Hope, this helps in achieving what you are looking for.

@awais.hafeez
getting issue with aspose while converting from open office to word doc.
Please share a solution.
This document was truncated here because it was created using Aspose.Words in Evaluation Mode.

@Sudha_Mylapalli,

This happens because you are not applying Aspose.Words for Java license before creating Document instance. If you want to test Aspose.Words without the evaluation version limitations, then you can also request a 30-day Temporary License. Please refer to How to get a Temporary License?

A post was split to a new topic: Unable to get bookmarks in Word document

@awais.hafeez
Thanks for your response,still we are facing issues to convert bookmarks from open office to word document.
Adding some more detail documents for your understanding , Please go through this and let us know if you need any clarification from my end.

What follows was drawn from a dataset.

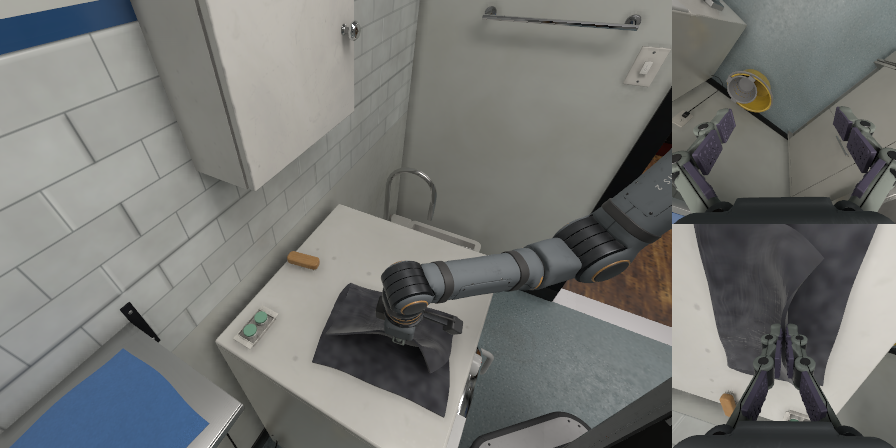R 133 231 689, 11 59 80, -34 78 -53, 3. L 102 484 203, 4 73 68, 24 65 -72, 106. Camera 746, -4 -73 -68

2020-06-03_12-14-31=>in this pic you can see the bookmarks when we do mouse hover at bookmark place in open office doc.

E018 - DEPP Delinquency Notice.odt=>This is source open office file which has bookmarks

Manuallyconverted_word_doc_E018 - DEPP Delinquency Notice.docx=>This is the document which we converted from open office to word manually (you can see our custom bookmarks with V3:B, V3:C).

Aspose_Converted_Test_E018 - DEPP Delinquency Notice.docx=>This is word document which ASPOSE jar converted from open office, Here Bookmarks came as normal text.
We want to automate this kind of conversion using aspose from open office to word.

sample_docx.zip (750.0 KB)

@Sudha_Mylapalli,

What desktop application did you use to generate “Manuallyconverted_word_doc_E018 - DEPP Delinquency Notice.docx” on your end - MS Word or OpenOffice Writer?

Please list the complete steps that you performed in MS Word (or OpenOffice Writer) to create this expected document (Manuallyconverted_word_doc_E018 - DEPP Delinquency Notice.docx). We will then provide you code that will perform the same steps programmatically by using Aspose.Words to get the desired output.